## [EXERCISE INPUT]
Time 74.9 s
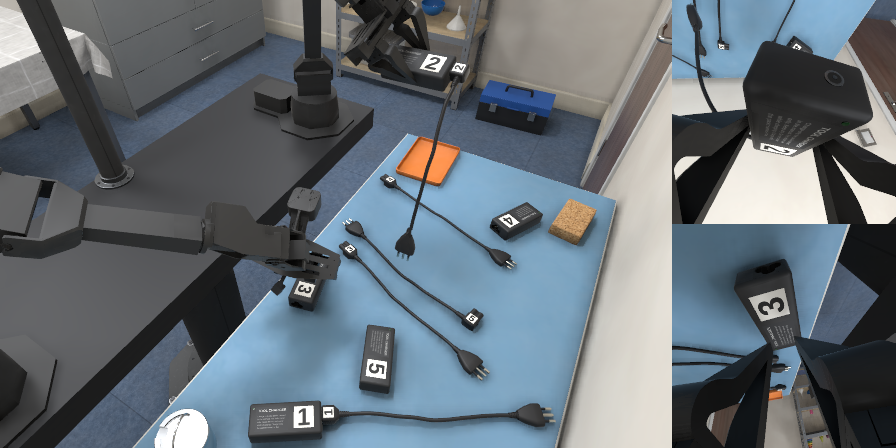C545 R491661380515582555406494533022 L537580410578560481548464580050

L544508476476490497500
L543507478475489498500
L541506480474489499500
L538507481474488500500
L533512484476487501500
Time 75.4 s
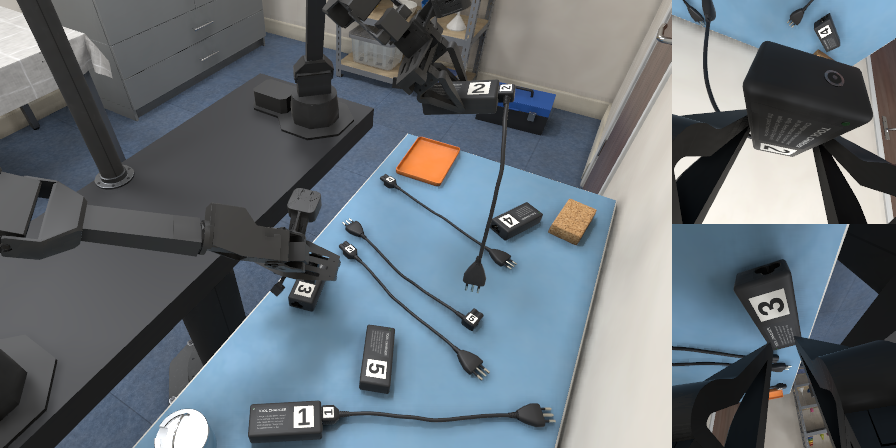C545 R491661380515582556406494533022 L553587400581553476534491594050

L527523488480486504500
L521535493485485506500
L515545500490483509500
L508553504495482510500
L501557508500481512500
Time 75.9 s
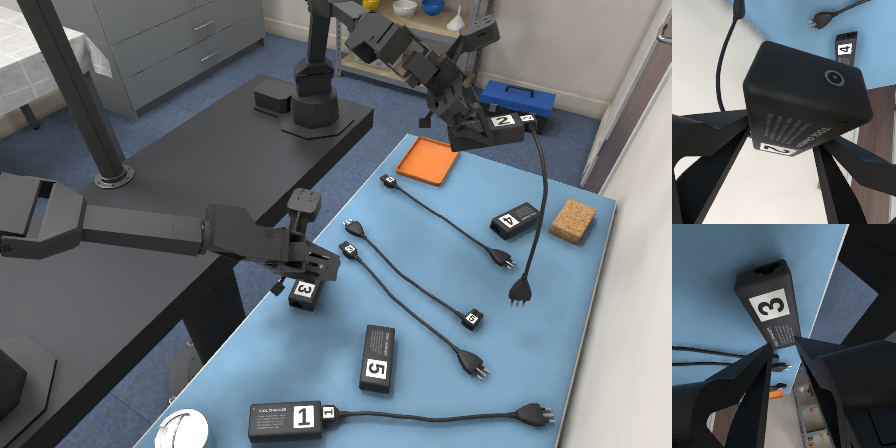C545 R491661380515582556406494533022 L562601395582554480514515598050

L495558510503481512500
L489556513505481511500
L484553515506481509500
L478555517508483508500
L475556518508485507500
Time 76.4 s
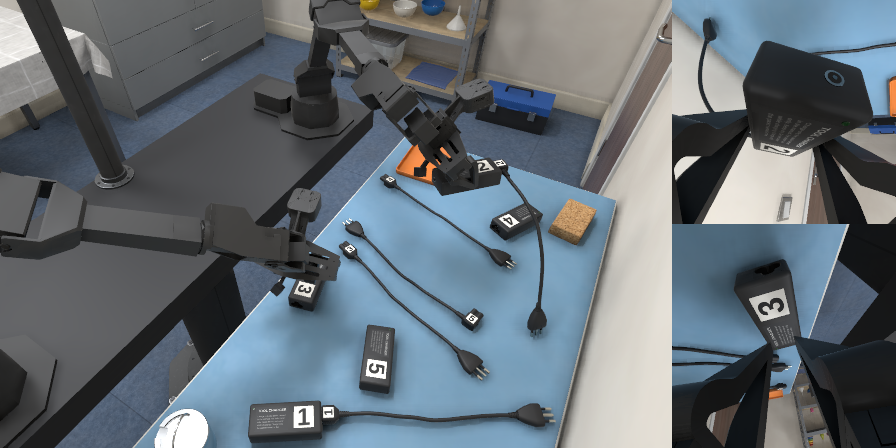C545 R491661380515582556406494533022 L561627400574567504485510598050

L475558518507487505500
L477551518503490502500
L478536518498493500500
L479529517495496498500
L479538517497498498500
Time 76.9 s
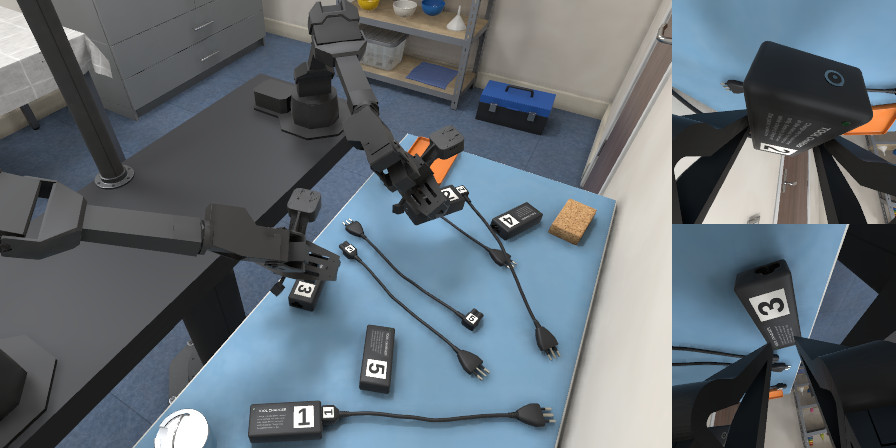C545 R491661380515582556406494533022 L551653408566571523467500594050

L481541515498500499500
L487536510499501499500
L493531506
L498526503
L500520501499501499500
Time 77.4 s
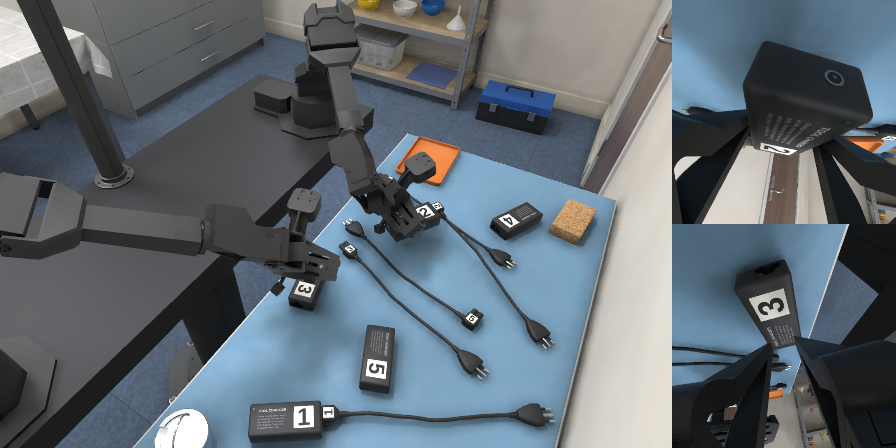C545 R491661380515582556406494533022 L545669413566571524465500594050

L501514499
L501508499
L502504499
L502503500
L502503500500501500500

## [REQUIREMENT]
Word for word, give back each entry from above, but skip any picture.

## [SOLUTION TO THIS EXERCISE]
Time 74.9 s
C545 R491661380515582555406494533022 L537580410578560481548464580050

L544508476476490497500
L543507478475489498500
L541506480474489499500
L538507481474488500500
L533512484476487501500
Time 75.4 s
C545 R491661380515582556406494533022 L553587400581553476534491594050

L527523488480486504500
L521535493485485506500
L515545500490483509500
L508553504495482510500
L501557508500481512500
Time 75.9 s
C545 R491661380515582556406494533022 L562601395582554480514515598050

L495558510503481512500
L489556513505481511500
L484553515506481509500
L478555517508483508500
L475556518508485507500
Time 76.4 s
C545 R491661380515582556406494533022 L561627400574567504485510598050

L475558518507487505500
L477551518503490502500
L478536518498493500500
L479529517495496498500
L479538517497498498500
Time 76.9 s
C545 R491661380515582556406494533022 L551653408566571523467500594050

L481541515498500499500
L487536510499501499500
L493531506
L498526503
L500520501499501499500
Time 77.4 s
C545 R491661380515582556406494533022 L545669413566571524465500594050

L501514499
L501508499
L502504499
L502503500
L502503500500501500500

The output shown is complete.